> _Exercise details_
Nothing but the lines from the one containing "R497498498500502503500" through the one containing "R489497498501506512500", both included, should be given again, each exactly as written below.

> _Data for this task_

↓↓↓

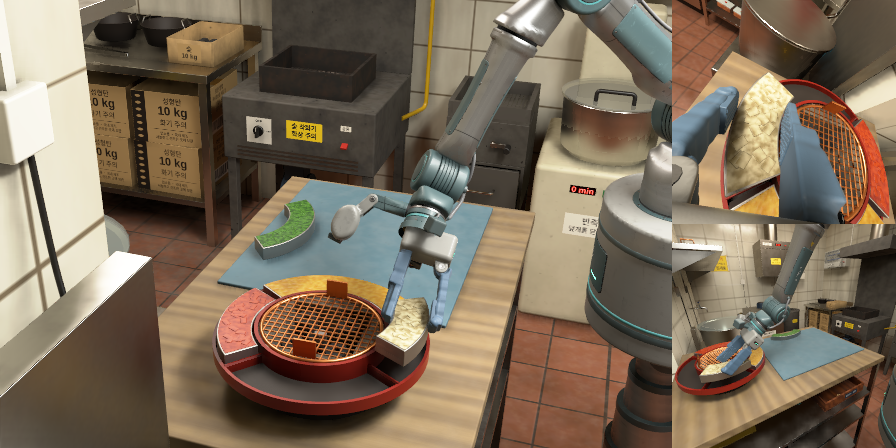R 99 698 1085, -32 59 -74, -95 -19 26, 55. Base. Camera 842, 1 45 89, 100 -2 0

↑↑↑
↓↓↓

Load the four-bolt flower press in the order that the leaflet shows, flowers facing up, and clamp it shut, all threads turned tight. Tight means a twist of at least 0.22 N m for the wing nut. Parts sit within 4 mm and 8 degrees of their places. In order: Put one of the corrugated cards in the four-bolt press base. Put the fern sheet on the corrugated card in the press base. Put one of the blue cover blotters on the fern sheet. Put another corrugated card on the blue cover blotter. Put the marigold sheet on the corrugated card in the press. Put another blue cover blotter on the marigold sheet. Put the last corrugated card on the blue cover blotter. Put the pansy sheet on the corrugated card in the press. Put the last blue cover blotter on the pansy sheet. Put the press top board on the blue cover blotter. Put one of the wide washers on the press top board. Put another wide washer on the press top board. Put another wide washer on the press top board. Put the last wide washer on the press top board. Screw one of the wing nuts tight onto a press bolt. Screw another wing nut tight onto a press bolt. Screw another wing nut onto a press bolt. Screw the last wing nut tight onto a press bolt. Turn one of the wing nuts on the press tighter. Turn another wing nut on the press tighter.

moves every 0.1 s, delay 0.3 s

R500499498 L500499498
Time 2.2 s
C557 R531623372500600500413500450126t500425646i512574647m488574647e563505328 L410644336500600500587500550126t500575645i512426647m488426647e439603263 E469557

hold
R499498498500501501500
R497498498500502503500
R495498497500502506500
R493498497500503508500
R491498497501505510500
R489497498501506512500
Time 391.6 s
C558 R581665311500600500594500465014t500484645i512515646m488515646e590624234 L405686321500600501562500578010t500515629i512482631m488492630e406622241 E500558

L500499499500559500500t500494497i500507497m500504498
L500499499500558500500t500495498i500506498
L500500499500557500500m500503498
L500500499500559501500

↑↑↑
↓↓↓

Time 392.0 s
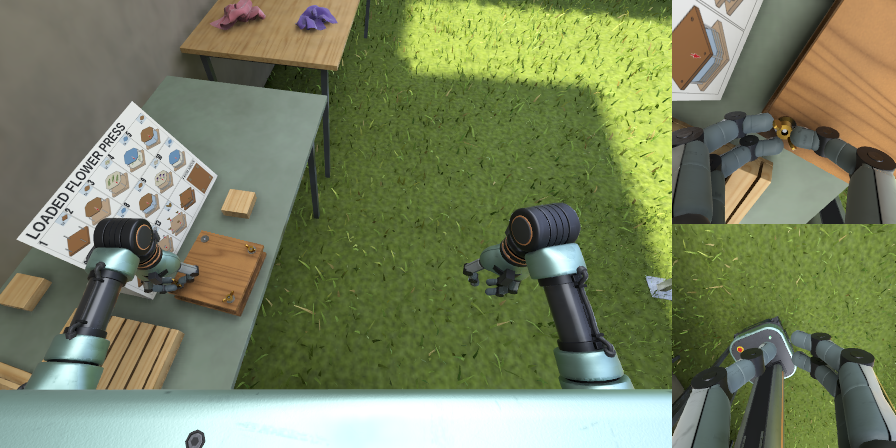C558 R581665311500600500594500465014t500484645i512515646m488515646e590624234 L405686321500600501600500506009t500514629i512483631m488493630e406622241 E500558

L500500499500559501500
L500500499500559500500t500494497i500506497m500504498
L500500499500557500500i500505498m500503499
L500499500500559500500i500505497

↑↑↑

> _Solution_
R497498498500502503500
R495498497500502506500
R493498497500503508500
R491498497501505510500
R489497498501506512500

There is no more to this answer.